Inference, standard error of parameter estimates:
All basic models like OLS, Poisson and so on assume that each row is an independent observation. The total number of rows will be larger than the number of actual observations and the estimated standard errors of the parameters will be underestimated. (We could use cluster robust standard errors, but I never checked how well they work with duplicate observations, i.e. response is identical across several observations.)
Alternative
As an alternative to repeating observations, I would encode the categories into non-exclusive dummy variables. For example, if we have three levels of the categorical variable, movie categories in this case, then we add a 1 in each corresponding column if the observation is "in" that category.
Patsy doesn't have premade support for this, so the design matrix for the movie category would need to be build by hand or as the sum of the individual dummy matrices (without dropping a reference category).
alternative model
This is not directly related to the issue of multiple categories in the explanatory variables.

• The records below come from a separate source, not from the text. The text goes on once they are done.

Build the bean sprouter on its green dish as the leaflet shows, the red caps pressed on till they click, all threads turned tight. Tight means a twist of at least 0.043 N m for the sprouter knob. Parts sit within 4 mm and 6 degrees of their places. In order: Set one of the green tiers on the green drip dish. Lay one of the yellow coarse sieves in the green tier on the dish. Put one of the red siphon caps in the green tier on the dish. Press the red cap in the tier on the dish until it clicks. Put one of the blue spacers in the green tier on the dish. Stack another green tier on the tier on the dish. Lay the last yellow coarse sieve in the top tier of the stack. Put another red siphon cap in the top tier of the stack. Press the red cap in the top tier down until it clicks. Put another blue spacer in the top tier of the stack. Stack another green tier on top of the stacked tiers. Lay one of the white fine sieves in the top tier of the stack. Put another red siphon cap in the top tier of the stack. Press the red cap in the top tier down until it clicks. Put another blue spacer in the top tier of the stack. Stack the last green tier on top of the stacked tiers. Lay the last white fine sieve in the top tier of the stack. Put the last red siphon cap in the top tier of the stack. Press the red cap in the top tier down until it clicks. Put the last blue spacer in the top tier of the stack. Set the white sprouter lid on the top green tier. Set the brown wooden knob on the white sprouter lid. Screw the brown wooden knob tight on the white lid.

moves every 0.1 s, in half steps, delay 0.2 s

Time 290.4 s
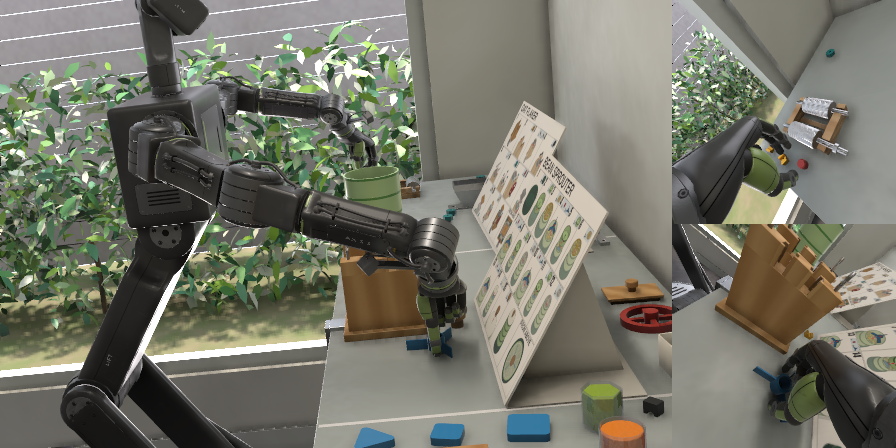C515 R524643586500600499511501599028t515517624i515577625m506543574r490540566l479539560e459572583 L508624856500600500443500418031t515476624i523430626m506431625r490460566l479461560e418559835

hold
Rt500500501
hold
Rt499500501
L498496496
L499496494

The response variable movie ratings is bound to be between 0 and 100. A linear model will work well as a local approximation, but will not take into account that observed ratings are in a limited range and will not enforce it for prediction.
Poisson regression could be used to take the non-negativity into account, but wouldn't use the upper bound. Two alternatives that will be more appropriate are GLM with Binomial family and a total count for each observation set to 100 (maximum possible rating), or use a binary model, e.g. Logit or Probit, after rescaling the ratings to be between 0 and 1.
The latter corresponds to estimating a model for proportions which can be estimated with the statsmodels binary response models. To have inference that is correct even if the data is not binary, we can use robust standard errors. For example
result = sm.Logity(y_proportion, x).fit(cov_type='HC0')
Patsy doesn't have any built-in way to separate out a "multi-category" like your Genre variable, and as far as I know there's no direct way to represent it in Pandas either.
I'd break the Genre into a bunch of booleans columns, one per category: Mystery = True/False, Comedy = True/False, etc. That fits better with both pandas and patsy's way of representing things.